Neil Gorsuch Plagiarism Allegations Surface Before Senate Vote

Neil Gorsuch (Getty)

As his confirmation hearing continues to heat up and move toward a vote, allegations that Supreme Court nominee Neil Gorsuch plagiarized a small portion of his 2006 book have surfaced.

According to a report from BuzzFeed, a short two-paragraph section of his book repeats much of the same language from a 1984 law review article and isn’t properly attributed.

Gorsuch’s book, The Future of Assisted Suicide and Euthanasia, reportedly contains an excerpt that is almost identical to an article in the Indiana Law Journal by Abigail Lawlis Kuzma titled “The Legislative Response to Infant Doe.”

Both gave facts and the ruling in a case involving a baby born in Indiana that had Down syndrome, but one section in Gorsuch’s book repeats much of the same language used in Kuzmas.

The Baby Doe Law was passed in 1984 and sets guidelines for the treatment of ill and/or disabled newborns no matter the opinion of its parents.

One section that BuzzFeed provided as an example in Gorsuch’s book read:

Down’s syndrome is a chromosomal disorder that involves both a certain amount of physical deformity and some degree of mental retardation. Esophageal atresia with tracheoesophageal fistula means that the esophageal passage from the mouth to the stomach ends in a pouch, with an abnormal connection between the trachea and the esophagus. As a result, food and drink pass to the lungs instead of the stomach, eventually resulting in suffocation unless surgery is performed to correct the malformation. Surgery to correct esophageal atresia with tracheoesophageal fistula is routinely performed with success, but the parents of Baby Doe refused to consent to the surgery.

And the article that was written 22 years earlier by Kuzma sounded eerily similar, without proper attribution being used by Gorsuch.

Down’s syndrome or “Mongolism” is an incurable chromosomal disorder that involves a certain amount of physical deformity and an unpredictable degree of mental retardation.
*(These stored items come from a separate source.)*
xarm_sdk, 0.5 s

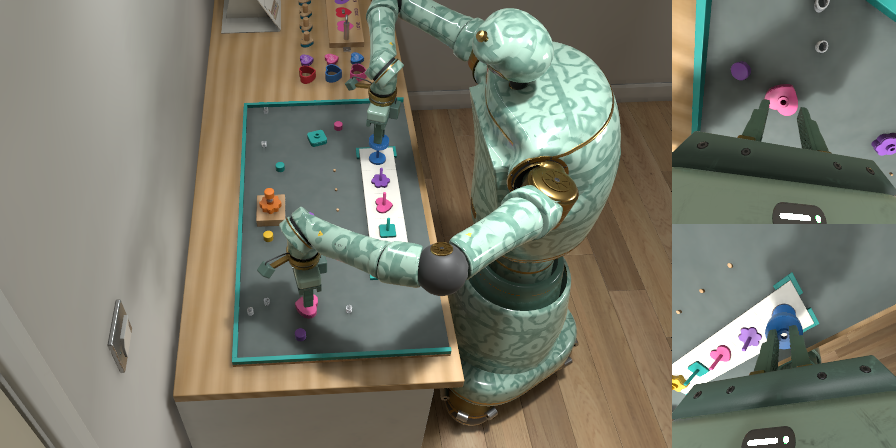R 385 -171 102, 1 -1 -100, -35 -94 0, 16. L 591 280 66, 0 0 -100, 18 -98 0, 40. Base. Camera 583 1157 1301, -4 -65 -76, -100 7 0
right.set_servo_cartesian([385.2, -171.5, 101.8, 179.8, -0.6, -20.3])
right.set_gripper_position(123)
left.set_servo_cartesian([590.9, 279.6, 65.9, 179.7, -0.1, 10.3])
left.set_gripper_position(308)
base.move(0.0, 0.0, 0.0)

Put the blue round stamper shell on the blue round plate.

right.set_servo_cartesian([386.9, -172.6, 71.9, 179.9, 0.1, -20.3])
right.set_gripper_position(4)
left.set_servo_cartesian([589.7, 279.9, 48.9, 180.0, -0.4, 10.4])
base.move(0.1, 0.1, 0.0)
Esophageal atresia with tracheoesophageal fistula indicates that the esophageal passage from the mouth to the stomach ends in a pouch, with an abnormal connection between the trachea and the esophagus such that substances taken orally pass to the lungs instead of the stomach, eventually resulting in suffocation unless surgery is performed to correct the malformation. Corrective surgery to correct esophageal atresia with tracheoesophageal fistula is routinely performed with success, but the Bloomington Hospital is not equipped to handle the operation. However, the parents of Infant Doe refused to transfer their baby to Riley Hospital, a referral hospital in Indianapolis, Indiana, for corrective surgery.

But because Gorsuch’s passage is factual and centers around the legal language of the case and decision, using any different language could be tough, Kuzma reportedly said in a statement provided to BuzzFeed.

Gorsuch, who has been an appellate judge for well over 10 years, is in the process of getting confirmed by the Senate.

4 Comments

4 Comments

Bwanadik

It is indeed plagiarism, and any editor would tell you such. Simply changing a few nouns and verbs, moving a few words into a separate sentence, making one run-on sentence from two is not enough change the original expressed thought. There was no acknowledgement of the original author’s work, and without such, Gorsuch implies that the idea and writing was his. Had he simply replicated the original paragraph in toto, or used “adapted from”, “taken from” etc., or credited Kuzuma, this would be such a non-item. But, Gorsuch did not do that, he simply took the easy way, copying someone else’s work. I.e. Gorsuch Lied.

Anonymous

Bwanadik – You don’t have a clue. Do you think Kuzma is an expert in Down’s syndrome, that they should be cited for describing the medical facts associated with that inherited disorder – and do you think Kuzma is a better source to reference than the actual judge who decided the case? Obviously you don’t. Neither do editors, and neither did Gorsuch or Kuzma, or anyone else for that matter who isn’t a political partisan trying to make this into something it’s not.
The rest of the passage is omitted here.